While in beta, the product is free to use and provides users with video feedback (of the screen usage, as well as  the user) as well as touch-point data.

To date, there have been more than 10,000 user sessions on the platform, and the company is now looking to raise £500,000 to put towards ongoing development of the platform and to ramp up marketing efforts.

➤ UXCam



When you hear that a company is trying to disrupt the art and curation world, you might raise your eyebrows. But stick with it, as that’s exactly what Vastari wants to do.

Of course, it’s not the first platform to try and bring together owners of art and museums that want to put on specific shows, but it claims to be one of the only ones to connect its users to each other.

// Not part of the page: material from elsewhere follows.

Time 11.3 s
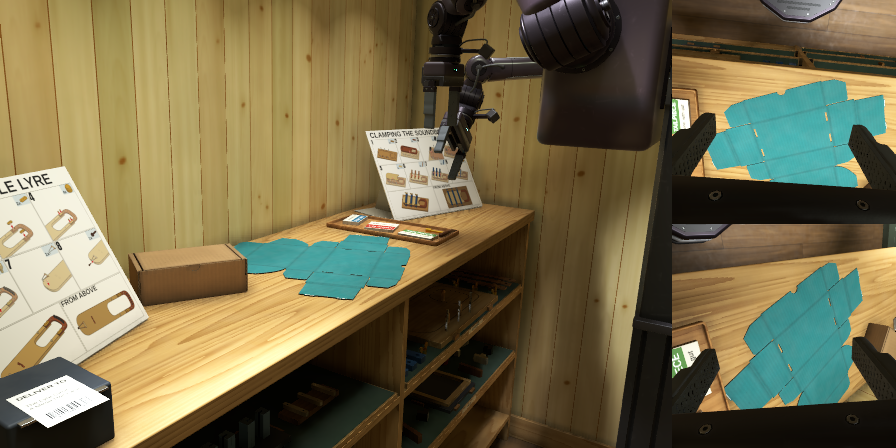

Founded in 2012, the global database of privately owned works is only accessible by vetted non-profit museums and organizations, thereby ensuring the security and privacy of the artwork-owning members of the platform.

Right now, the company says there are more than 150 museums in the system, and more than 400,000 individual works of art.

To date, the company has raised £250,000 – and has already had an acquisition offer.


Von Bismark


Startups working in the retail space are nothing new, after all, it’s an easily identifiable section of the market with easily understandable parameters for generating income, but Von Bismark wants to be the bridge between the digital and physical retail worlds.

To achieve this, the company uses “public engagement interfaces” (screens equipped with cameras and other tech) to allow potential shoppers to digitally try on inventory from any of its partner stores.

For retailers, the company says it reduces overall costs by providing more inventory in smaller spaces. For shoppers, it adds the convenience of virtually trying an item on, without needing to actually hunt it out in the store.

On the revenue side things are simple: Von Bismark charges £900 per month, per screen to use the service. It aims to have 1,600 screens in stores in the next three-to-five years.

Right now, it’s looking to raise £900,000 in total. £700,000 of this will be spent on product development, £80,000 will go on marketing and the remaining £120,000 will be put towards sales development.